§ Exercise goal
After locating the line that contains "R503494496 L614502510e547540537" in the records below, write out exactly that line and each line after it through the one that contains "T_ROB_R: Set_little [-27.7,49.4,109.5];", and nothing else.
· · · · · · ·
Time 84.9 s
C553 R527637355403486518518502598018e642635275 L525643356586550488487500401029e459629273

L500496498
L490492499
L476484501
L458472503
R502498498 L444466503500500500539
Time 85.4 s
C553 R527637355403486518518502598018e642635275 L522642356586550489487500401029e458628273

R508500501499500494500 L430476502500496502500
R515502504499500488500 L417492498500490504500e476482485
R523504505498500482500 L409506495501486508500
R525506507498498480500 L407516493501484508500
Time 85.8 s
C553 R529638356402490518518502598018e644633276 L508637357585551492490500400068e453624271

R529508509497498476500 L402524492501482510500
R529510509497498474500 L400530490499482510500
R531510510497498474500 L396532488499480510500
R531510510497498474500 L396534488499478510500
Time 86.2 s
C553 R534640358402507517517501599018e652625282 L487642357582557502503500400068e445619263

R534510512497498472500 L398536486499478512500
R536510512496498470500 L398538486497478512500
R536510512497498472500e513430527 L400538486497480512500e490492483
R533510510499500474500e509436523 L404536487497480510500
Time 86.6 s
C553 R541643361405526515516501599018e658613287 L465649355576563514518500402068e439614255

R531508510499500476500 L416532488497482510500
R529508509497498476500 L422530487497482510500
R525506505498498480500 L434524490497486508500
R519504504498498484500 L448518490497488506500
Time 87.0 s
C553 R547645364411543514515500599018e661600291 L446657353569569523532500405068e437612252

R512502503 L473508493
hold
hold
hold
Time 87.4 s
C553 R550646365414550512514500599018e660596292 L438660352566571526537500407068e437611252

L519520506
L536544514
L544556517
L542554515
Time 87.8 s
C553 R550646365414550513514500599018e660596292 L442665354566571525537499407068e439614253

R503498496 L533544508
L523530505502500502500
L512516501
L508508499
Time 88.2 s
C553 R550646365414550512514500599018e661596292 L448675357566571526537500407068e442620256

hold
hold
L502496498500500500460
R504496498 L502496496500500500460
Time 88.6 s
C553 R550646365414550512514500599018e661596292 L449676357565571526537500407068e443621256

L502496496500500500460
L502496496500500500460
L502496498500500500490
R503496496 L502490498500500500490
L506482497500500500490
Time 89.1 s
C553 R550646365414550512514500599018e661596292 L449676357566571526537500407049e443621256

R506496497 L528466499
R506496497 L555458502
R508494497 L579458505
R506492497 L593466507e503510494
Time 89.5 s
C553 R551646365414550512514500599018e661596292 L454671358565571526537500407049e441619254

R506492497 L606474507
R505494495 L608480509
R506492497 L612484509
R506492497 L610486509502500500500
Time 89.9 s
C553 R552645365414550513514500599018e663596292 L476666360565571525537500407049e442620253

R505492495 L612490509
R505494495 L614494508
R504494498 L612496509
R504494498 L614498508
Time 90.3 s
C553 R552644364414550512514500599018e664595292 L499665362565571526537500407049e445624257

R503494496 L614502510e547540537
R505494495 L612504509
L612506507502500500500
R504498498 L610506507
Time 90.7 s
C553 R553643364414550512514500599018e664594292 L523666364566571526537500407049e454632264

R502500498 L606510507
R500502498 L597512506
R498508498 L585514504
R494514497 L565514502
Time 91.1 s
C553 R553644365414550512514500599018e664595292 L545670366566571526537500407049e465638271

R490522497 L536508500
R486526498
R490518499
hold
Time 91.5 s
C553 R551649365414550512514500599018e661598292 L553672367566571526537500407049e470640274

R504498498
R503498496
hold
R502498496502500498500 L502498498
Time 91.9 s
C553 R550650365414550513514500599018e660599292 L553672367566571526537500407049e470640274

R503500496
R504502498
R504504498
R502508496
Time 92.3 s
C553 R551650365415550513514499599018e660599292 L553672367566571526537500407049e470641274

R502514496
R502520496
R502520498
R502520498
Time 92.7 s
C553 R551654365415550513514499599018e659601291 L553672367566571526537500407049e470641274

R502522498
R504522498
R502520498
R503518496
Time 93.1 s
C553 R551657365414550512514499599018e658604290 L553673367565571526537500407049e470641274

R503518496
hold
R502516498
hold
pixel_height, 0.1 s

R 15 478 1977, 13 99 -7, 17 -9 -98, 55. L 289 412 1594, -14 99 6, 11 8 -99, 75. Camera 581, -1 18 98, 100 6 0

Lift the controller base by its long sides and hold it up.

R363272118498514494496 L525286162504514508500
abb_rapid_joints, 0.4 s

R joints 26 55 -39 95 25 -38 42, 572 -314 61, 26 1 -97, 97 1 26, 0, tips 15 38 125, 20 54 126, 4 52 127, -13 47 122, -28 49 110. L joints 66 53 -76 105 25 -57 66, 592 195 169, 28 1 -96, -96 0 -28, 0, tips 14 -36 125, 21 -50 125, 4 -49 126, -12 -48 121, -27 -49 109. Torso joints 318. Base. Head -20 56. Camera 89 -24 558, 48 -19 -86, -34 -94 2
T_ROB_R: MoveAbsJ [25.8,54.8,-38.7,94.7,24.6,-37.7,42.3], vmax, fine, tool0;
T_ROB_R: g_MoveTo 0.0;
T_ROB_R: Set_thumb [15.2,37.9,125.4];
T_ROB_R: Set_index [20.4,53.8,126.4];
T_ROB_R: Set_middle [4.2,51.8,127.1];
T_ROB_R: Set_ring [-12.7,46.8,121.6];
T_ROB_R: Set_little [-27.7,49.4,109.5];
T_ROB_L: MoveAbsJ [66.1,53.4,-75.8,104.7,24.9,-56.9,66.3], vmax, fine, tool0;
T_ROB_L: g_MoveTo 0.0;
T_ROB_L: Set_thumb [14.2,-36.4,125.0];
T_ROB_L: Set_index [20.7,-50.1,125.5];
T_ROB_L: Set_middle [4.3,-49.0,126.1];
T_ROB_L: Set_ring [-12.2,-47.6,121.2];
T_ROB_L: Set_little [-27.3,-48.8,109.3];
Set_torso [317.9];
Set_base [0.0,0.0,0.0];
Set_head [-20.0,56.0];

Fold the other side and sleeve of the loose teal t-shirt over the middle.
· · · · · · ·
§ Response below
R503494496 L614502510e547540537
R505494495 L612504509
L612506507502500500500
R504498498 L610506507
Time 90.7 s
C553 R553643364414550512514500599018e664594292 L523666364566571526537500407049e454632264

R502500498 L606510507
R500502498 L597512506
R498508498 L585514504
R494514497 L565514502
Time 91.1 s
C553 R553644365414550512514500599018e664595292 L545670366566571526537500407049e465638271

R490522497 L536508500
R486526498
R490518499
hold
Time 91.5 s
C553 R551649365414550512514500599018e661598292 L553672367566571526537500407049e470640274

R504498498
R503498496
hold
R502498496502500498500 L502498498
Time 91.9 s
C553 R550650365414550513514500599018e660599292 L553672367566571526537500407049e470640274

R503500496
R504502498
R504504498
R502508496
Time 92.3 s
C553 R551650365415550513514499599018e660599292 L553672367566571526537500407049e470641274

R502514496
R502520496
R502520498
R502520498
Time 92.7 s
C553 R551654365415550513514499599018e659601291 L553672367566571526537500407049e470641274

R502522498
R504522498
R502520498
R503518496
Time 93.1 s
C553 R551657365414550512514499599018e658604290 L553673367565571526537500407049e470641274

R503518496
hold
R502516498
hold
pixel_height, 0.1 s

R 15 478 1977, 13 99 -7, 17 -9 -98, 55. L 289 412 1594, -14 99 6, 11 8 -99, 75. Camera 581, -1 18 98, 100 6 0

Lift the controller base by its long sides and hold it up.

R363272118498514494496 L525286162504514508500
abb_rapid_joints, 0.4 s

R joints 26 55 -39 95 25 -38 42, 572 -314 61, 26 1 -97, 97 1 26, 0, tips 15 38 125, 20 54 126, 4 52 127, -13 47 122, -28 49 110. L joints 66 53 -76 105 25 -57 66, 592 195 169, 28 1 -96, -96 0 -28, 0, tips 14 -36 125, 21 -50 125, 4 -49 126, -12 -48 121, -27 -49 109. Torso joints 318. Base. Head -20 56. Camera 89 -24 558, 48 -19 -86, -34 -94 2
T_ROB_R: MoveAbsJ [25.8,54.8,-38.7,94.7,24.6,-37.7,42.3], vmax, fine, tool0;
T_ROB_R: g_MoveTo 0.0;
T_ROB_R: Set_thumb [15.2,37.9,125.4];
T_ROB_R: Set_index [20.4,53.8,126.4];
T_ROB_R: Set_middle [4.2,51.8,127.1];
T_ROB_R: Set_ring [-12.7,46.8,121.6];
T_ROB_R: Set_little [-27.7,49.4,109.5];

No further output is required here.